Structure of MERS-CoV spike receptor-binding domain complexed with human receptor DPP4

Abstract

The spike glycoprotein (S) of recently identified Middle East respiratory syndrome coronavirus (MERS-CoV) targets the cellular receptor, dipeptidyl peptidase 4 (DPP4). Sequence comparison and modeling analysis have revealed a putative receptor-binding domain (RBD) on the viral spike, which mediates this interaction. We report the 3.0 Å-resolution crystal structure of MERS-CoV RBD bound to the extracellular domain of human DPP4. Our results show that MERS-CoV RBD consists of a core and a receptor-binding subdomain. The receptor-binding subdomain interacts with DPP4 β-propeller but not its intrinsic hydrolase domain. MERS-CoV RBD and related SARS-CoV RBD share a high degree of structural similarity in their core subdomains, but are notably divergent in the receptor-binding subdomain. Mutagenesis studies have identified several key residues in the receptor-binding subdomain that are critical for viral binding to DPP4 and entry into the target cell. The atomic details at the interface between MERS-CoV RBD and DPP4 provide structural understanding of the virus and receptor interaction, which can guide development of therapeutics and vaccines against MERS-CoV infection.

Figure 1

Overall structure of the complex.

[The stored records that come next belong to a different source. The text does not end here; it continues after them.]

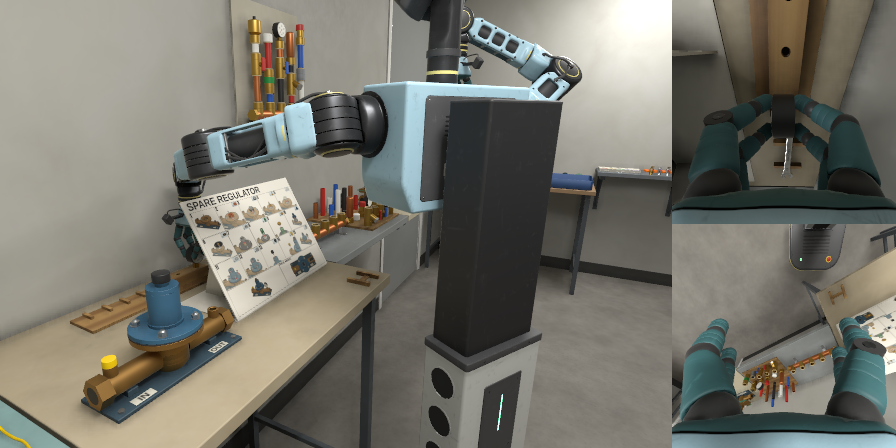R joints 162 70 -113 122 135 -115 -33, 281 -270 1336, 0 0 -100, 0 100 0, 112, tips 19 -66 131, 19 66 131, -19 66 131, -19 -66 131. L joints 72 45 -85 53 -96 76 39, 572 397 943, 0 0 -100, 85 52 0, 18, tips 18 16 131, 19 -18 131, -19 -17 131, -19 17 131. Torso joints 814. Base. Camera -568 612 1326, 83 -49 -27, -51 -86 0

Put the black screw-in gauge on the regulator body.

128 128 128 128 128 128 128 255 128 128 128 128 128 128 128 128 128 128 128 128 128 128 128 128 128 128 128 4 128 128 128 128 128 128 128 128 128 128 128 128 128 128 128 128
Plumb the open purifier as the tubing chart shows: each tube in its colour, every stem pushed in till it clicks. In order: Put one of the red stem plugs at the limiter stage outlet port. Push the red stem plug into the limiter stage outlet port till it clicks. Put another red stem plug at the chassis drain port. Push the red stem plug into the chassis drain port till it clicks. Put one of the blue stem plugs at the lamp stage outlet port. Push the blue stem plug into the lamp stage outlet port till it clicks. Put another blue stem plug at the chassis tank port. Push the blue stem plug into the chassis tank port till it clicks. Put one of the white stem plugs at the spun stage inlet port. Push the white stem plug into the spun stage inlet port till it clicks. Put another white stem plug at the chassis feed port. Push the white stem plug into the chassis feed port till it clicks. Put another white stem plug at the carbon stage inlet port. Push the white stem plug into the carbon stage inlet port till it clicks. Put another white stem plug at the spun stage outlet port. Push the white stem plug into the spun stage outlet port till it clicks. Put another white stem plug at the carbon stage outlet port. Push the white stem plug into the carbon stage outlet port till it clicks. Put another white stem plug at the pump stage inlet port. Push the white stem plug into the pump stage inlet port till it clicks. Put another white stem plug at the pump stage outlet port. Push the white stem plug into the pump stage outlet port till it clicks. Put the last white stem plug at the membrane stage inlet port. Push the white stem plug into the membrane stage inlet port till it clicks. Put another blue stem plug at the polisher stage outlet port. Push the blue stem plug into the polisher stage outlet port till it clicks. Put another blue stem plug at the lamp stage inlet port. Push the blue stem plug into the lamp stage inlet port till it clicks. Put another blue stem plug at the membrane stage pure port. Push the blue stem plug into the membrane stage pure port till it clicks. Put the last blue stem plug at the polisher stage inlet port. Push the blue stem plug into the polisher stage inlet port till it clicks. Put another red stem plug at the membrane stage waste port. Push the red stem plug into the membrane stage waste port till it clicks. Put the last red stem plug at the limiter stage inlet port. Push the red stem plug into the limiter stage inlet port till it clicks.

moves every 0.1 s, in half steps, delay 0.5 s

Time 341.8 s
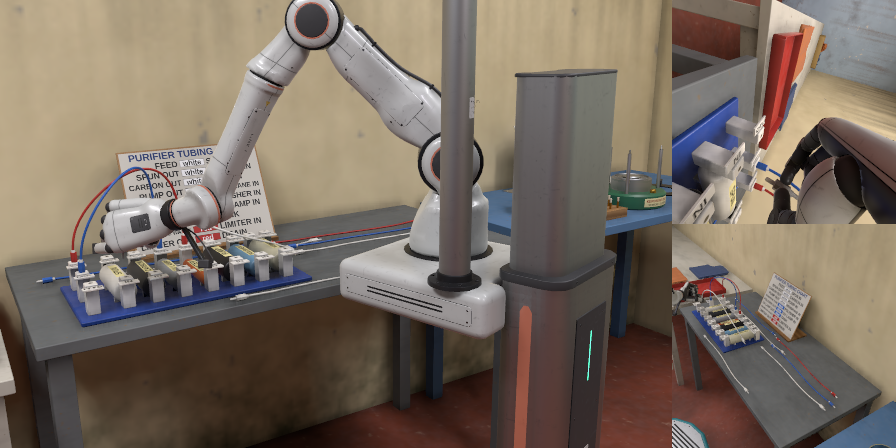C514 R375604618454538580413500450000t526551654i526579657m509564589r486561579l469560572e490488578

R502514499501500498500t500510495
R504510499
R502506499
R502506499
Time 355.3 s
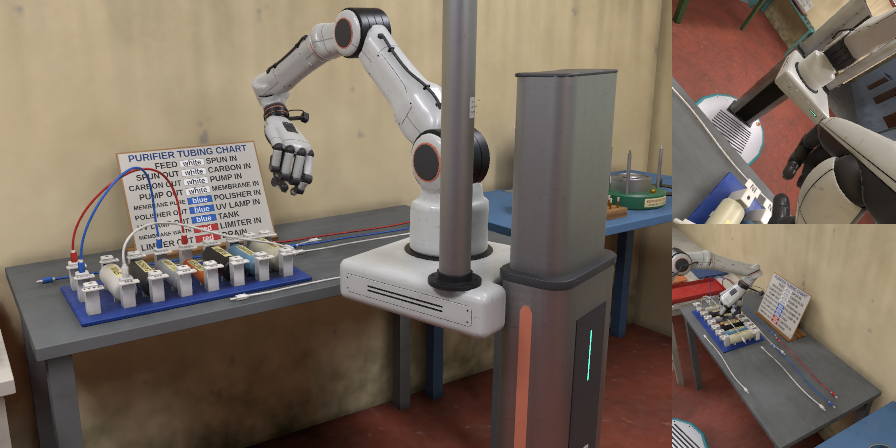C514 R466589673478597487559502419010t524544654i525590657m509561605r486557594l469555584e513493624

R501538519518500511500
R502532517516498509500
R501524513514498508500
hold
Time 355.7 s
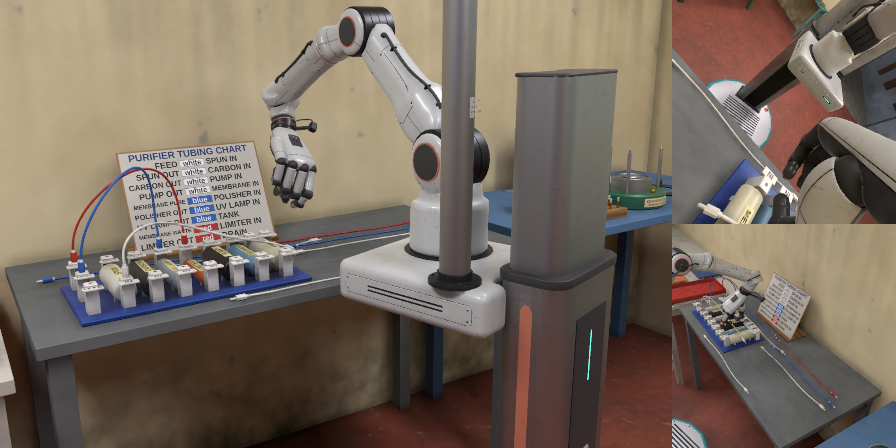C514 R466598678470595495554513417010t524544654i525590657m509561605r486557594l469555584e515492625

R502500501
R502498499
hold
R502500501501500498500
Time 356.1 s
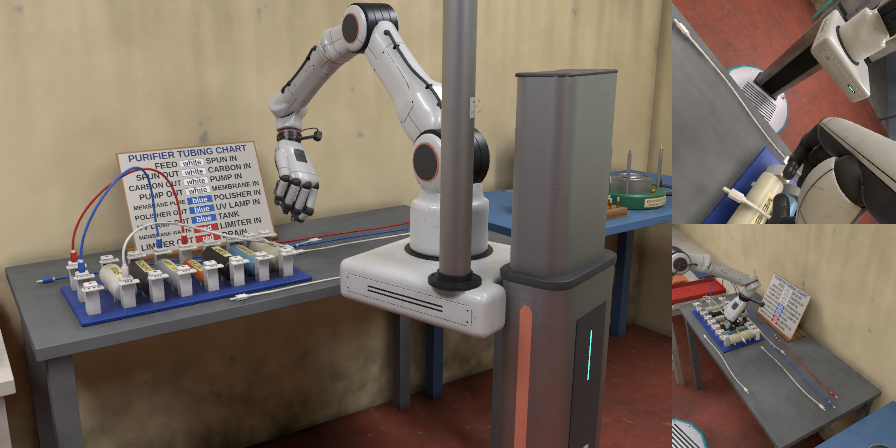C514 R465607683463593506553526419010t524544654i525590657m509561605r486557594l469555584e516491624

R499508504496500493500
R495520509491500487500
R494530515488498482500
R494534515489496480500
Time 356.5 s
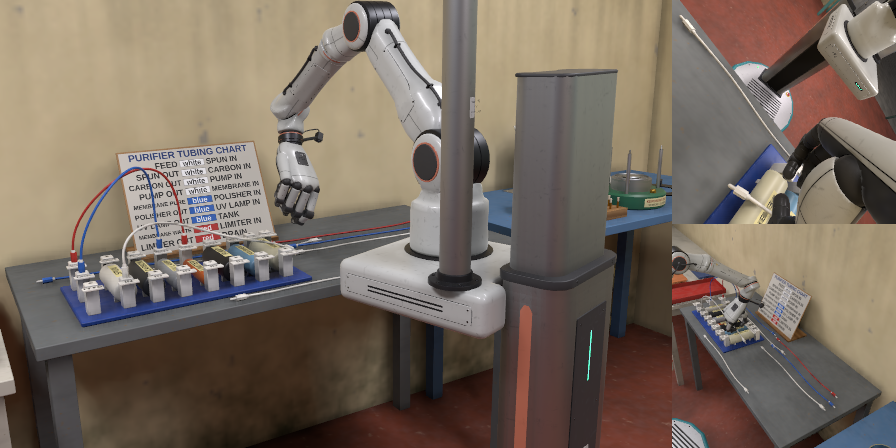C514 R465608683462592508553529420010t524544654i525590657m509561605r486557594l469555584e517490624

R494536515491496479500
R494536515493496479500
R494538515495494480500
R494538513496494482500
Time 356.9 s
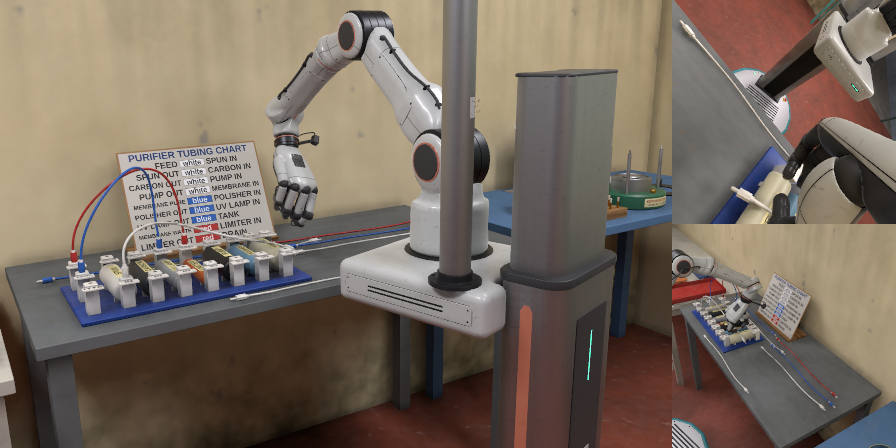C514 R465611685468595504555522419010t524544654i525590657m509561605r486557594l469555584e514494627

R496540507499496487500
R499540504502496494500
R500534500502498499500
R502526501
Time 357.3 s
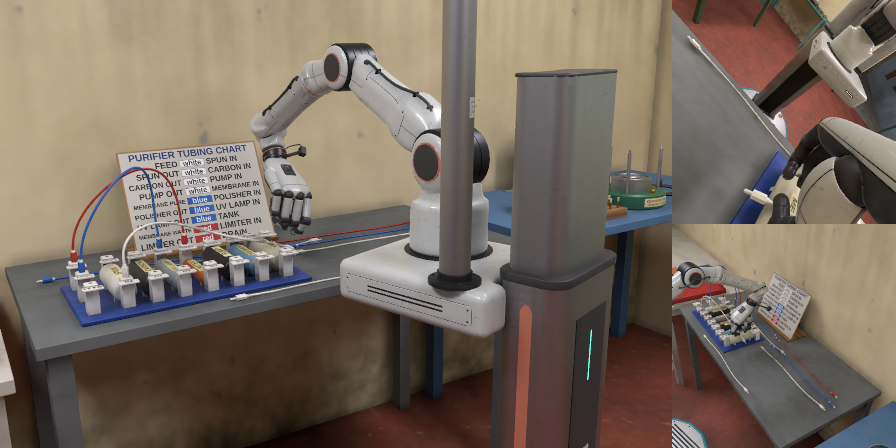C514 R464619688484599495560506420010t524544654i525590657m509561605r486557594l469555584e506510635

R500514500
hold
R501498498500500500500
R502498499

DPP4 extracellular domain consists of N-terminal eight-bladed β-propeller domain (green) and C-terminal α/β-hydrolase domain (orange). MERS-CoV RBD contains a core (cyan) and a receptor-binding subdomain (purple). The disulfide bonds are drawn as yellow sticks and the N-linked glycans are drawn as pink sticks.

Figure 2

Structural comparison between MERS-CoV RBD and SARS-CoV RBD. Domain structures of MERS-CoV S1 (A) and of SARS-CoV S1 (B). (C) Structure of MERS-CoV RBD. The receptor-binding subdomain is colored in purple and the core subdomain is colored in cyan. (D) Structure of SARS-CoV RBD (PDB code 2AJF). The receptor-binding subdomain is colored in purple and the core subdomain is colored in wheat. (E) Schematic illustration of MERS-CoV RBD topology. β strands are drawn as arrows and α helices are drawn as cylinders. The disulfide bonds are drawn as yellow sticks. (F) Schematic illustration of SARS-CoV RBD topology. β strands are drawn as arrows and α helices are drawn as cylinders. The disulfide bonds are drawn as yellow sticks.

Figure 3

Binding interface. (A) DPP4 contacts the MERS-CoV RBD with its blades 4 and 5 in the N-terminal eight-bladed β-propeller domain. Patch 1 is centered around the C-terminal end of the long linker connecting β6 and β7 strands in MERS-CoV RBD. Patch 2 has a gently concaved outer surface in MERS-CoV RBD that contacts a linker containing a short α helix between blades 4 and 5 of DPP4. Amino acid interactions in patch 1 (B), and in patch 2 (C).

Figure 4

Effect of residue substitution on MERS-CoV RBD binding to DPP4 (A) and entry efficiency of pseudotyped viruses (B). (A) SDS-PAGE analysis of co-purified complexes of wild-type or mutant forms of His-tagged RBD and untagged DPP4. The actual residue changes in the RBD are indicated above each lane. The DPP4 untagged serves as a negative control to exclude nonspecific binding of untagged DPP4 with Ni-NTA resin. (B) Entry efficiency of pseudotyped viruses bearing the wild-type and mutant forms of viral spike glycoprotein. The percentage of entry efficiency was calculated on the basis of luciferase activity of mutant viruses versus that of the wild-type virus. Soluble RBD (∼150 μg/ml) and DPP4 (∼150 μg/ml) were also tested for their inhibitory activity against wild-type virus. One irrelevant soluble protein with the same concentration was used as a negative control. Error bars represent SD of two replicate experiments.